Blend Your Last Frogs. Google Turns A Blind Eye To Flash.
Google has announced that it will no longer index Flash files.
Journey with me to a time in a faraway internet; a time before we had monetized social media. A time when the page you shared with your friends was your page and not a page on someone’s network. Way back when Visual Basic was what Python is now and JavaScript was a hack mostly used for cool effects. A hero arose. Macromedia Flash opened the gates to the interactive web, and for a chunk of time, it consumed more than a decent portion of humanity’s attention and artistic output.
Computer art was growing, but was it public? How many grandmothers would see a demo?
New grounds were paved and anyone who wanted to become an animator or a web designer could manage it in a few tutorials. Only a few years before Flash took off, people had started talking about computers as a source for art in mostly theoretical terms. There were demoscenes, university studies, and professional communities, of course, but were they truly public? Suddenly Flash made computer art an everyday thing. How could computers not be used for art? In schools and offices all over the world, people of varying technical skill would get links to games, animation, and clever sites sent by their friends and colleagues.
For 23 years Flash has had this incredible creative legacy. Yet it’s not perfect by any means. It’s a constant headache for our friendly neighborhood super-conglomerates. Apple hates how it drains the battery on their mobile devices, and that it’s a little village outside of their walled garden. Microsoft sees it as another endless security violation. They all saw it as a competitor product eating their proprietary code bases.

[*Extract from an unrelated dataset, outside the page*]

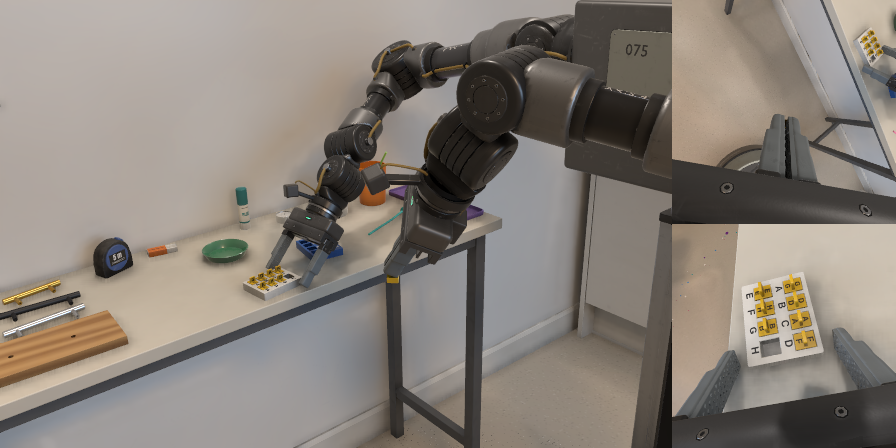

Coders and professionals also started to see the light as new technologies coming down the line. While many programmers cut their teeth on ActionScript, JavaScript demos and environments grew more impressive each year as the web standards grew to include everything from video streaming to 3D rendering; largely as a direct result of Flash’s influence.
The Tides Began to Shift
For users outside the realm of computer experts, it was a confusing time. Suddenly a person’s browser was haranguing them to switch to new media players. It was asking them if they were really sure they wanted to experience their usual content. Many users saw Flash through the lens of fun memories with their friends and simply didn’t understand the deciding factors. For anyone who grew up in this time, Flash was a part of life.
It came and it conquered.
So is it fair for Google to blind itself to Flash? Maybe Google forgets the artistic debt we owe to Flash. Maybe all Google sees is that annoying thing they had to replace on Youtube until their mix of HTML5, Javascript, and trackers could take over.
The truth is, as usual, grey. While there are certainly alternate motivations from the many companies competing in this space, it’s always good science to ask if their stances have any merit alone. The truth is that Flash is an ancient bit of technology that’s been surpassed and replaced by superior ones. It’s proprietary. It’s a security vulnerability. Its encapsulated nature is at odds with the integrated web we have now: where there’s not much seam between JavaScript, web assembly, HTML, and the browser’s engine. Its time has long since passed.
What Does it Mean to Have Free Access to Information?
Yet, we do wonder about the rhetoric Google puts forth. Google’s fundamental premise is a list of algorithmically ranked public web resources. The truth tends to lean towards an advertisement delivery network. Is it correct for Google to stop indexing a certain type of file just because that file no longer aligns with its internal view on acceptable technologies? An index of information like Google’s is more than a service, it’s a cultural cornerstone.
Goodbye forever.
Years ago Yahoo shut down Geocities without much warning and without much of a plan. In a blink, one of the largest reflections and snapshots of the public mind at the birth of the information era was lost. Many of our Hackaday articles now point to nothing because of this. Internet archaeologists certainly tried their best to save it, but it was an imperfect rescue.
So the question is, is burning the index to the library of Alexandria just as bad as burning the library itself? Even if that library contains technological stone tablets; will we be left with nothing but cooling memories of an interactive web. A web we’ll never see again? A web that arose at the start of this strange network taking over our collective consciousness. While there is still a server hosting that content for public access, should it not be indexed?